Duke Scientist Joins Gore, Google In Unveiling Ocean Resource
New layer highlights ocean resources, species and threats.
Monday, February 2, 2009
A Duke University researcher who’s one of the world’s top experts on using geospatial technology to map oceans and marine life played a key role in developing content for the new virtual mapping software, Ocean in Google Earth.
Pat Halpin, director of the Marine Geospatial Ecology Laboratory at Duke’s Nicholas School of the Environment, joined Eric Schmidt, CEO of Google, and a host of environmental news makers including former Vice President Al Gore, at the launch of the new software Monday at the California Academy of Sciences in San Francisco.
Ocean in Google Earth, online at http://earth.google.com/ocean, uses images obtained from satellite imagery, undersea photography and global information system 3-D technology to enable users to “dive” beneath the surface of the sea and explore the ecosystems, species and geologic features found there.

“There’s an old expression: Out of sight, out of mind," Halpin says. "We don’t want that to happen to these amazing animals and places. By sharing these journeys through Ocean in Google Earth, we hope to provide a resource for scientists and students worldwide, and increase public awareness and appreciation of the need to explore and protect the world beneath the ocean’s waves."
The virtual journeys in the Census of Marine Life layer of Ocean in Google Earth give users glimpses of new life forms from some of the most remote and little-explored places on the planet, along with stories of the scientists who discovered them, Halpin says. Halpin served on Google’s advisory council as a representative of the Census of Marine Life, a network of researchers in more than 80 nations engaged in a 10-year scientific initiative to assess and explain the diversity, distribution and abundance of life in the oceans.
Navigating the Census content in Ocean in Google Earth, users come face to face with a collection of bizarre undersea creatures, including 50 species of Arctic jellyfish, a colossal sea star and Antarctica’s biggest amphipod. They can follow along as scientists explore sites such as the hottest hydrothermal vent ever discovered or a new ocean environment created by an ice shelf break the size of the island of Jamaica.
For the past year, Halpin oversaw the incorporation of images, geospatial data, maps, videos and narratives from Census explorations into 129 “virtual expeditions” accessible to the public through Ocean in Google Earth.

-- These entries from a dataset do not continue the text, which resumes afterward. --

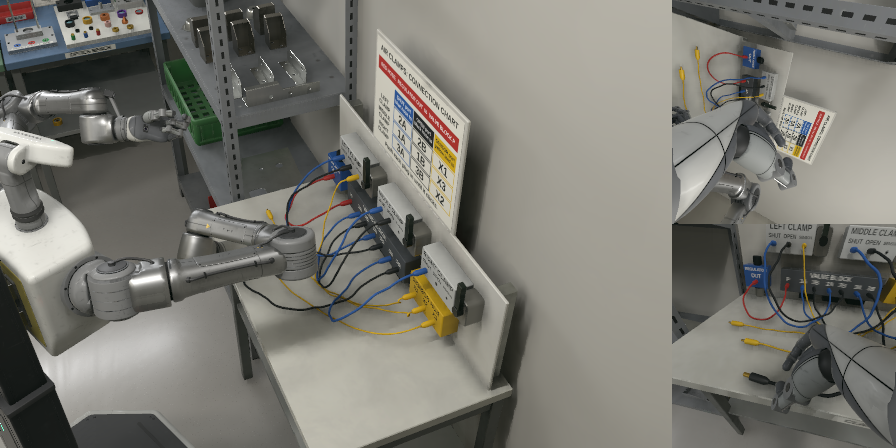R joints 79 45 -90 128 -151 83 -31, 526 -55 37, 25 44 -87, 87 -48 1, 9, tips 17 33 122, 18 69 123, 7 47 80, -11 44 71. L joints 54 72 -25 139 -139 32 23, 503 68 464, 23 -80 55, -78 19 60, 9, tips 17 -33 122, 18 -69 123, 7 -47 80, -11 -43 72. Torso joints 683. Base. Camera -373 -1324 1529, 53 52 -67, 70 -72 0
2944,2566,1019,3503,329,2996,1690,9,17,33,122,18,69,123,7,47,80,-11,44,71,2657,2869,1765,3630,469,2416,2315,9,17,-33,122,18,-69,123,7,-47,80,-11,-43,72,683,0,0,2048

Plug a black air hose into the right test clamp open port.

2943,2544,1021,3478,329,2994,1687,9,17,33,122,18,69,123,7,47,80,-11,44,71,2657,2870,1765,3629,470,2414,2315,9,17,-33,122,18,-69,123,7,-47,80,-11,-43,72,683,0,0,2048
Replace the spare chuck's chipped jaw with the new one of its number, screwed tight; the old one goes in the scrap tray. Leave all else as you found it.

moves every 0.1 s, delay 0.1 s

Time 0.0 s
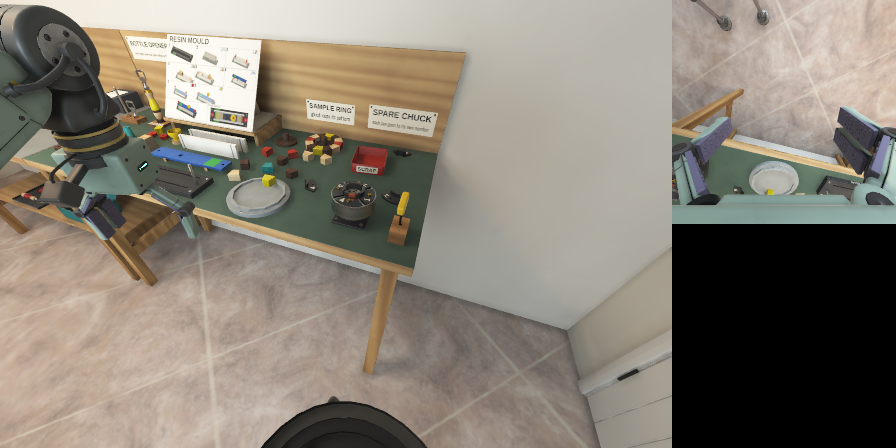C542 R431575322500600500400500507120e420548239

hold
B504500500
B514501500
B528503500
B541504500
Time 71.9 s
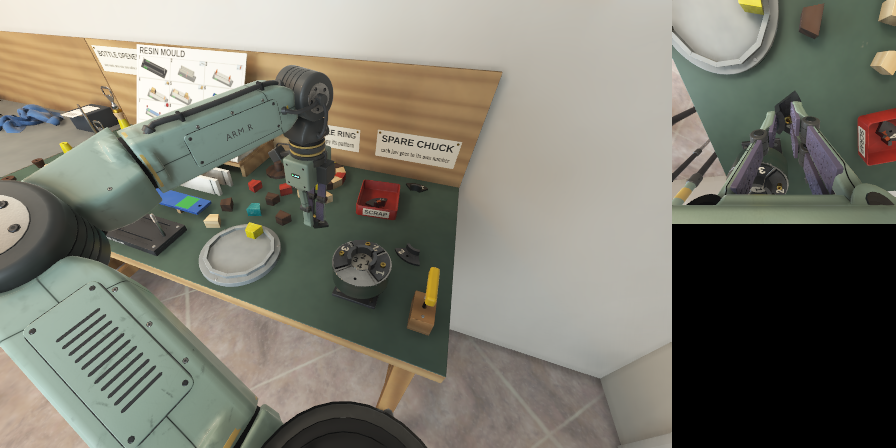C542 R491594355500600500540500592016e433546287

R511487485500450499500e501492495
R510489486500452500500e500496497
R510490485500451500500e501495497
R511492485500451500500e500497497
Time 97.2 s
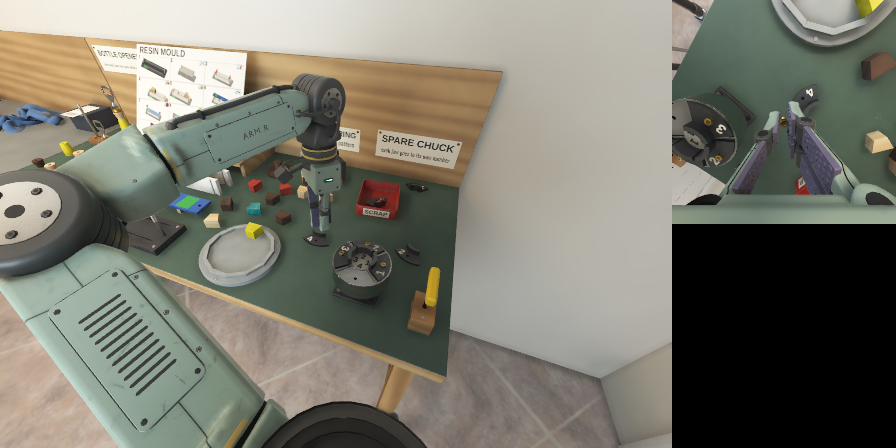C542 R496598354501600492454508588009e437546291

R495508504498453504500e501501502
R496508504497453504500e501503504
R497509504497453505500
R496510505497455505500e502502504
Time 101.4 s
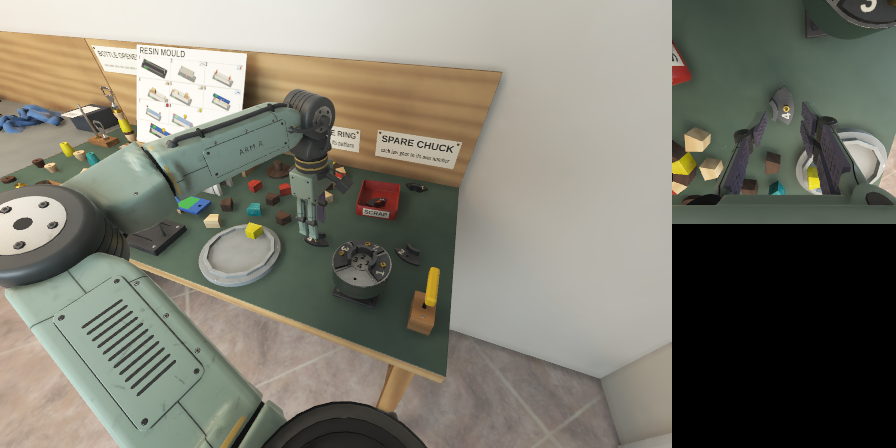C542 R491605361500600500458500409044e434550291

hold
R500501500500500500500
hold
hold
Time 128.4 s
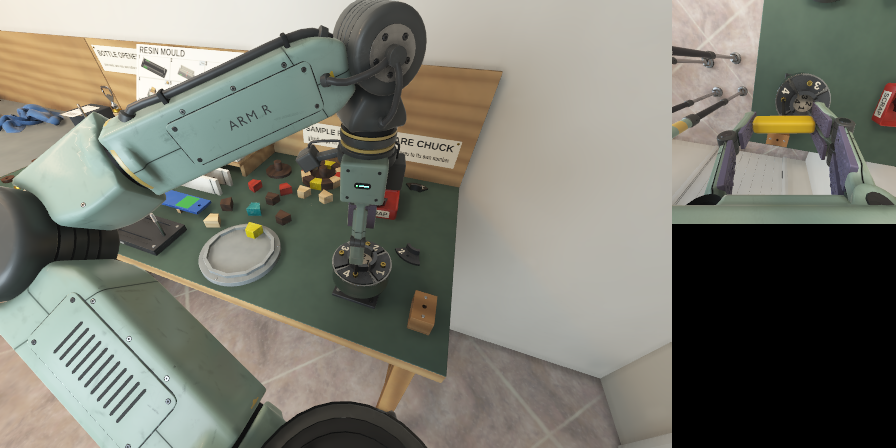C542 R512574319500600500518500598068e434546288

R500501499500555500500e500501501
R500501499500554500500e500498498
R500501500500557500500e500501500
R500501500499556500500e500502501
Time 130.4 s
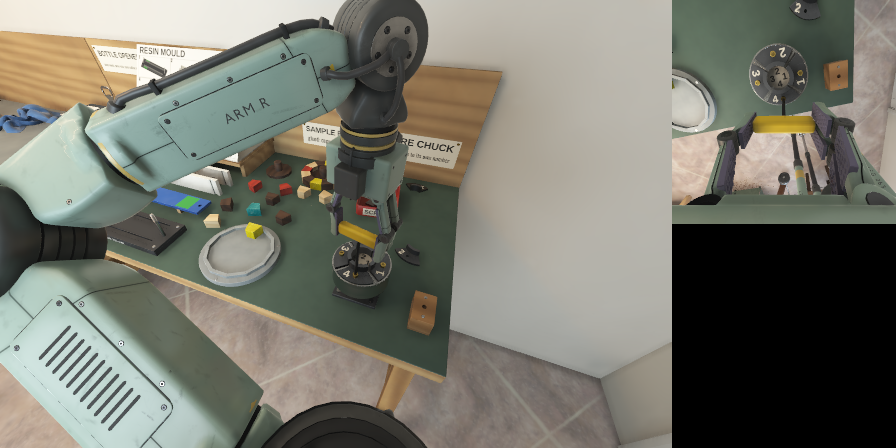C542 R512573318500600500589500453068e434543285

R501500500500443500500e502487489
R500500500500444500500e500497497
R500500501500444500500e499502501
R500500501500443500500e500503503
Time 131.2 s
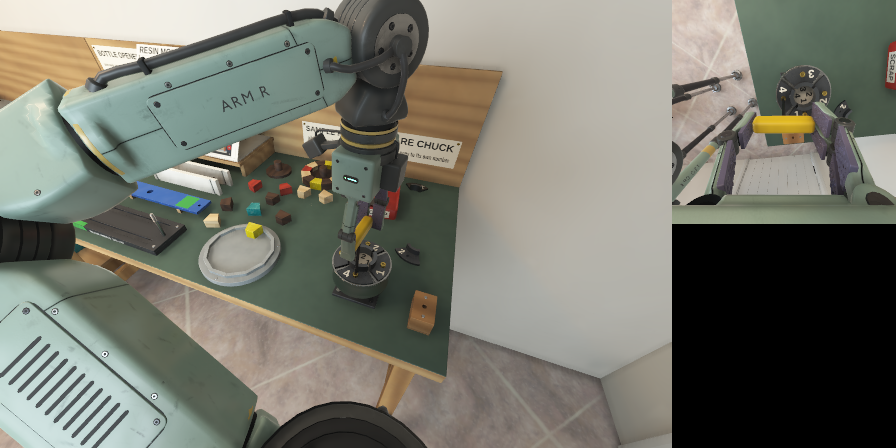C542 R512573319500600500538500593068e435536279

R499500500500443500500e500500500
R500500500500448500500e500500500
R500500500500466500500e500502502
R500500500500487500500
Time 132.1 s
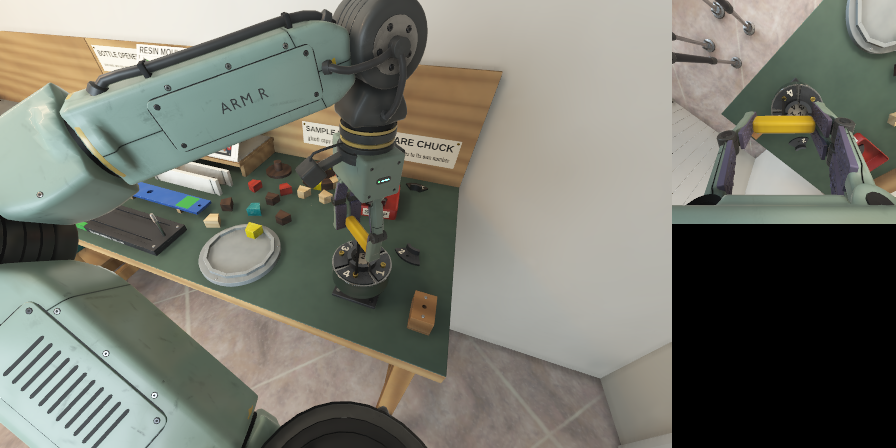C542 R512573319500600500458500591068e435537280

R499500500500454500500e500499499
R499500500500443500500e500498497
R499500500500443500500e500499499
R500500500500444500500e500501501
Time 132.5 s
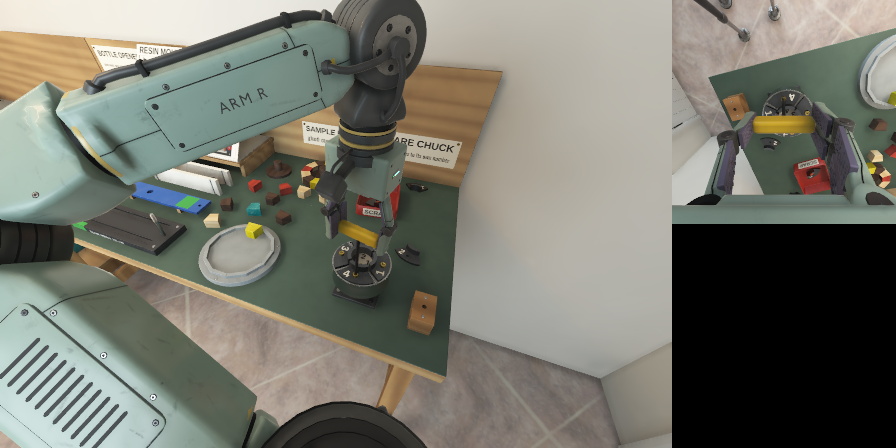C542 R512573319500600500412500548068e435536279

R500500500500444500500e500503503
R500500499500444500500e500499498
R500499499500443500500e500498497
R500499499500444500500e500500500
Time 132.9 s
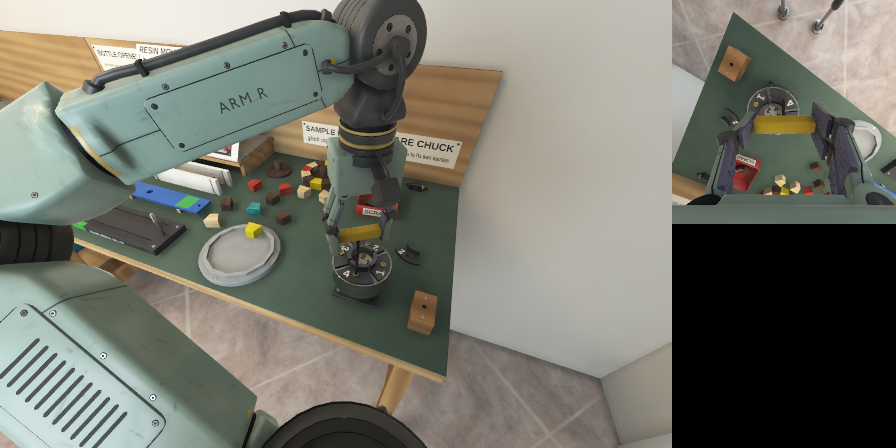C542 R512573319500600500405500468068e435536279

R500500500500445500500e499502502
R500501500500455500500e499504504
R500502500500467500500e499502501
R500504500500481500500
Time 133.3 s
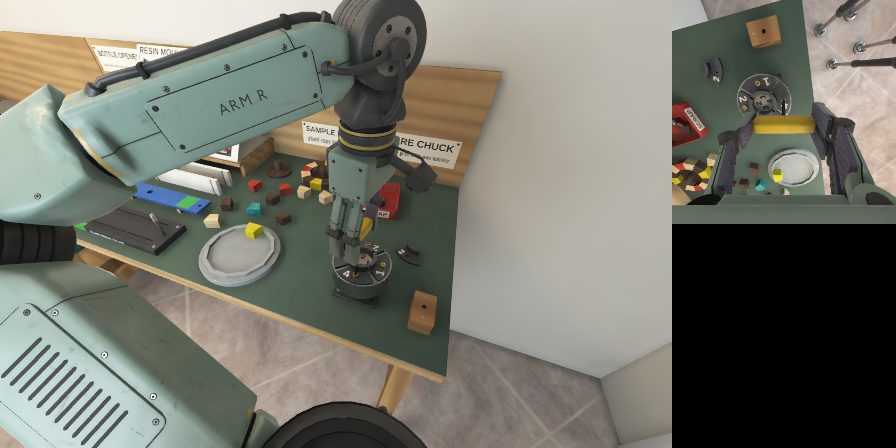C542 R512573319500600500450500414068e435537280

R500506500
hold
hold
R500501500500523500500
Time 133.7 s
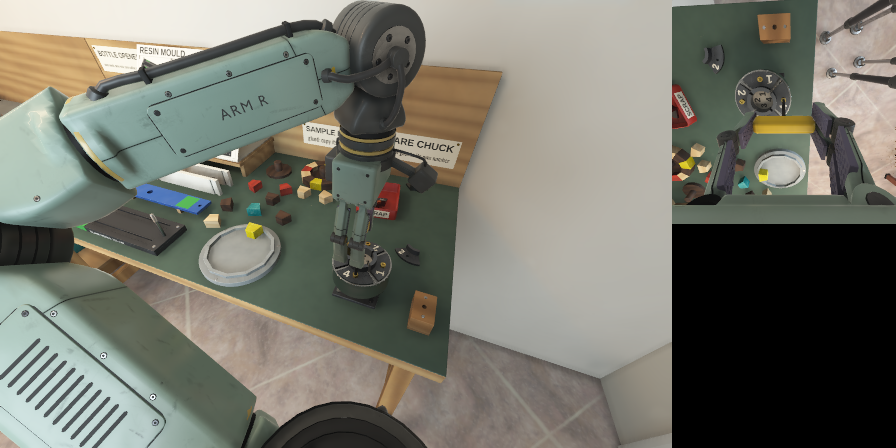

"This is just the beginning of what should be an expanding amount of content loaded onto Ocean in Google Earth from our group,” he adds.
Duke University Marine Geospatial Ecology Lab staff members Ei Fujioka and Ben Donnelly worked with Halpin to prepare the content for Google. They were assisted by Census of Marine Life staff members Sara Hickox, Darlene Crist and Jay Harding of the University of Rhode Island.